We’ve written previously on how deficit spending is unconstitutional in South Carolina (yet happens anyway).

Why does it happen?  Because year after year of obscene spending growth apparently isn’t enough for this state’s “Republican” leaders.  They want more … always more.  Even though all that spending and borrowing ever produces are demonstrably terrible outcomes (see here, here, here and here).

Definitional insanity, people …

Anyway, we stumbled upon an interesting data point last week showing that the Palmetto State’s projected state and local government debt for the current year was 21.31 percent of its gross domestic product (which is to say 21.31 percent of the value of the goods and services produced by its economy this year).

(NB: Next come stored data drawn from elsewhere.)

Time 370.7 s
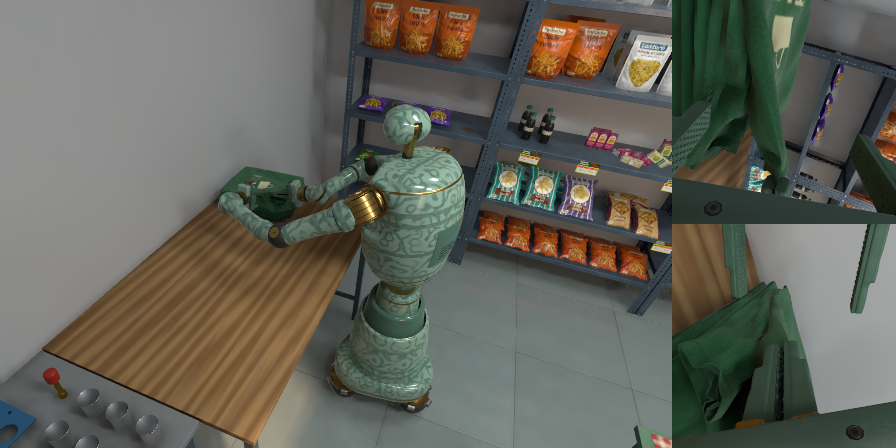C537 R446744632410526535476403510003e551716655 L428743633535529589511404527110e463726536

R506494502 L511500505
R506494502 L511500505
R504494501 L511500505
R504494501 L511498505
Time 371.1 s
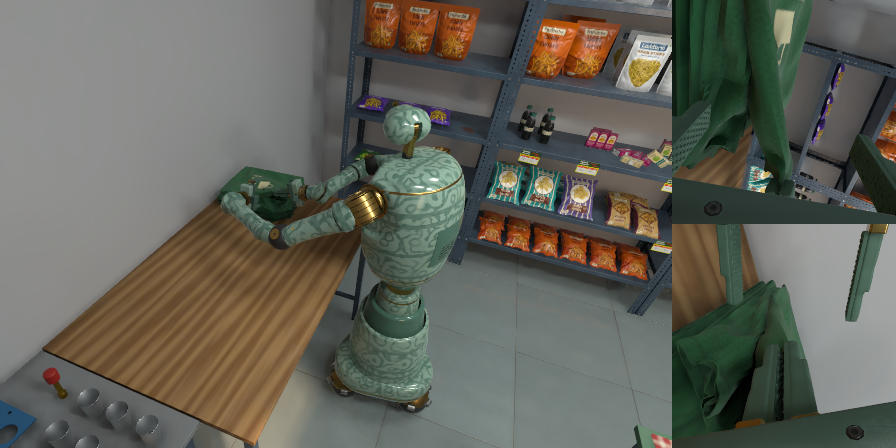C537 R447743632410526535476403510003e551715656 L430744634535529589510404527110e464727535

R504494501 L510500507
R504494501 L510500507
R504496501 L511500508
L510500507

That’s the second-highest debt percentage of any state in the nation (only New York’s is higher at 22.71 percent).

Obviously these numbers are estimates.  We don’t know the total value of South Carolina’s economic output for 2017 because the year isn’t even half-way over yet.  Nor do we know precisely how much money government will borrow this year.

It’s guesswork …

But if we wind the same data point back three years, we can get accurate numbers (based on data released a few months ago by the U.S. Census).  According to that data, South Carolina’s debt-to-GDP ratio in 2014 was 22.63 percent – once again second only to New York (which clocked in at 24.89 percent).

State government debt accounted for 7.96 percent of GDP that year while local (county, municipal, school board) was nearly twice that – 14.67 percent.

That’s a lot of borrowing, people … and again … for what?

What outcomes is all this deficit spending producing for the Palmetto State? 

To be clear: We’re not reflexively opposed to borrowing.  It’s actually an important part of the consumer economy.  But too much borrowing is not good – especially if that money is going towards unnecessary bureaucracy or wasteful projects.

If we’ve said it once we’ve said it a million times: Government should perform its few core functions – and perform them with maximum efficiency and transparency.  If it needs to borrow, it should do so for the right reasons and only in the amount it needs.

South Carolina’s borrowing at the state and local level is clearly excessive.  And going toward demonstrably inefficient, opaque and unaccountable government.